Travelling to Ukraine


Ukraine, in the heart of Europe, is home to UNESCO-listed ancient cities, majestic mountain scenery, and a rich cultural heritage. The country is also a popular destination for travelers seeking to learn about its recent troubled past, from the annexation of Crimea in 2014 to the ongoing violence in the east that has killed more than 14,000 people since then.

Amid the tumult, the country’s people have turned toward the West and are eager to join Western alliances like NATO and the European Union. Amid the conflict, Russia has sent troops into eastern Ukraine to help separatists backed by Moscow take control of two regions.

In an effort to bolster its economy, the government is pursuing a series of reforms. This includes deregulation of the private sector, tax cuts, and a push for privatization. The country has also taken steps to improve the business environment and reduce corruption.

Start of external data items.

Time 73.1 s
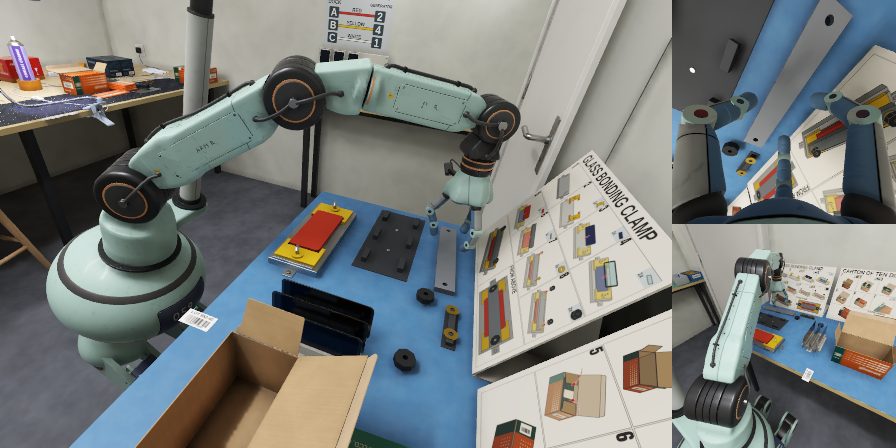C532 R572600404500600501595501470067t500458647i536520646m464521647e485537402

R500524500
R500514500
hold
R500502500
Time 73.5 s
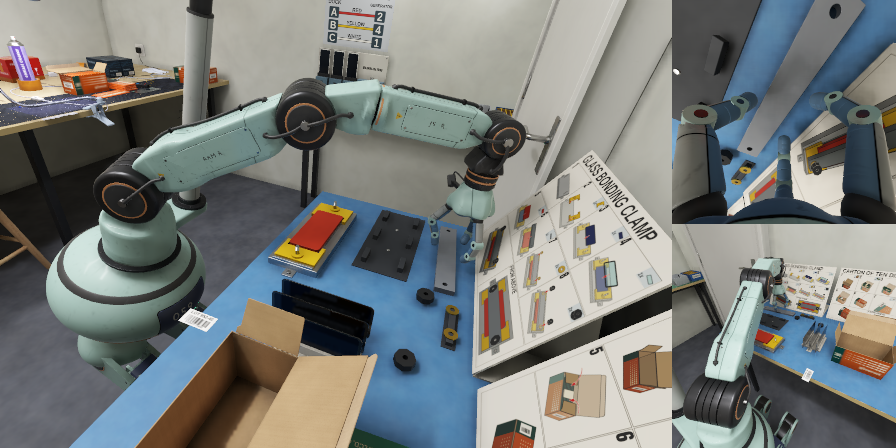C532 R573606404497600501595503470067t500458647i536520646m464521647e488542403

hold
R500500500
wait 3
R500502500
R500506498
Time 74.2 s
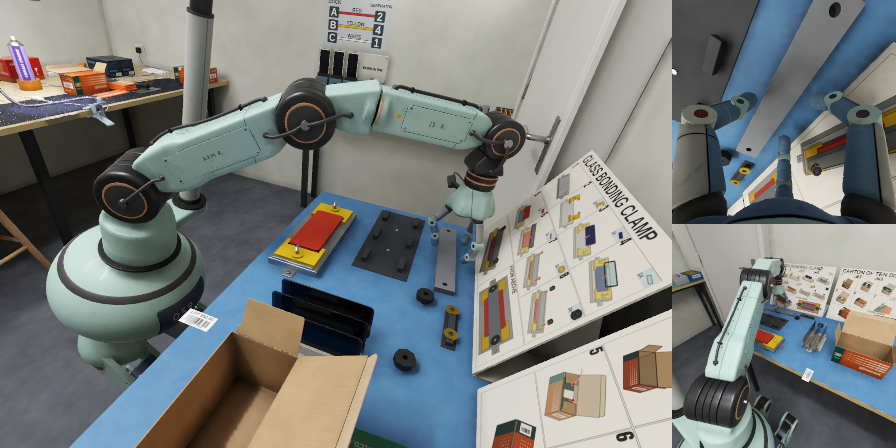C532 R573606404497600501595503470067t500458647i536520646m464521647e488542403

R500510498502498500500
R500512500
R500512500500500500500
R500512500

During your stay in Ukraine, you should be aware of the risks to your safety and security, including increased border controls, transport restrictions and heightened security measures in public places, such as airports, museums and monuments. You may also experience disruptions to phone, internet and broadcasting services. See our returning to the UK page for information on exiting the country, including requirements for documentation and travel restrictions.

A resurgence of independence movements in Ukraine and other former Soviet republics has brought about new freedoms for Ukrainian citizens, but many remain worried about their future. The country faces a range of challenges, including the need to address high unemployment, the challenge of finding sustainable energy sources and the continuing threat of Russian military intervention along its borders.

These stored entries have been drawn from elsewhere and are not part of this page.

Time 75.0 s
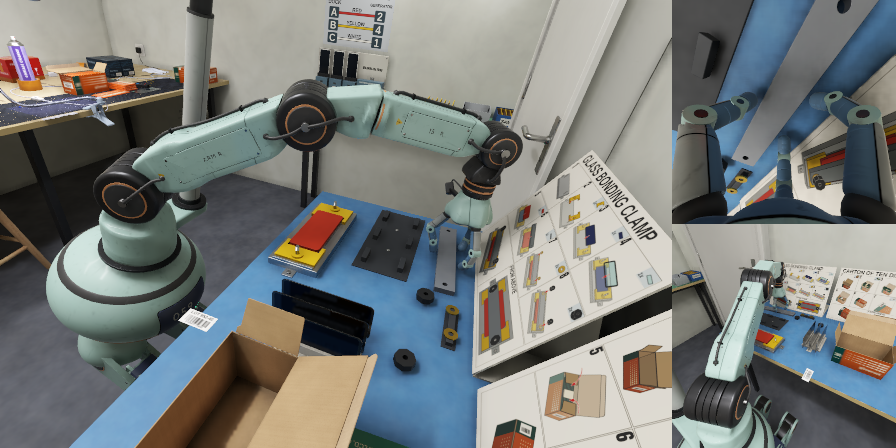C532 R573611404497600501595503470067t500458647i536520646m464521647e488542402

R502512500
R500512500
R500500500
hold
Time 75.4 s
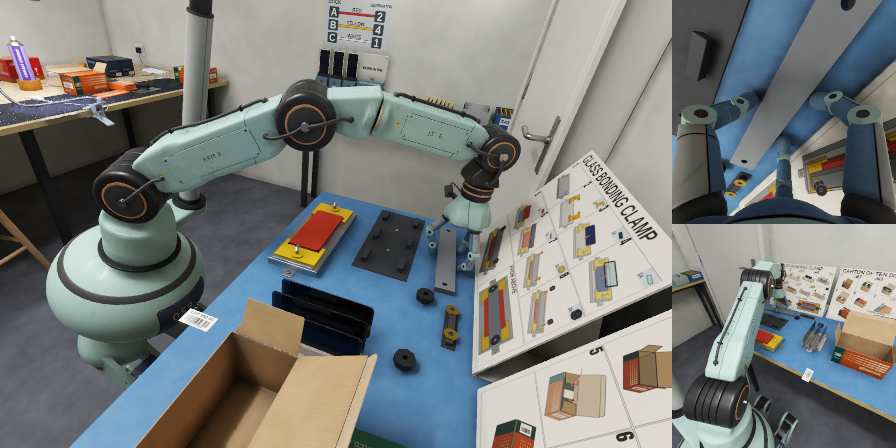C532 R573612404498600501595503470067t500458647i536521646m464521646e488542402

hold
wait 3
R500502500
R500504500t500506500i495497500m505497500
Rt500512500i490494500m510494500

In spite of their glum reticence and initial distrust of strangers, travellers to Ukraine soon discover that Ukrainians are among Europe’s most open and hospitable people. Break down their initial reserve, and you may find yourself slurping borshch in a fellow train passenger’s Soviet-era kitchen or being given an impromptu tour of a town’s sights by the guy who offered directions. Much social interaction revolves around Ukraine’s belly-bustingly delicious food, served in belt-stretching quantities. Learn a few words of Ukrainian and you’ll find it even easier to get in on the action.

Ukraine offers a variety of unique and fun activities, from exploring the spooky underground caves of the Kiev Pechersk Lavra to sampling some of the city’s best street foods. In Lviv, you can visit the country’s first cat cafe or rummage through the underground caves of Odessa’s catacombs, once used as a hiding place for criminals, eccentrics and partisans during World War II. The craggy, forested Carpathian Mountains offer some of the country’s most impressive scenery and hiking opportunities. There are plenty of opportunities for skiing, snowboarding and hiking in the winter, while summer is a good time to enjoy rafting, kayaking and swimming in the area’s many lakes. In addition, the region is dotted with beautiful old castles. One of the most famous is at Kamianets-Podilskyi, which is surrounded by towering cliffs and ancient ruins that have stood for more than 900 years.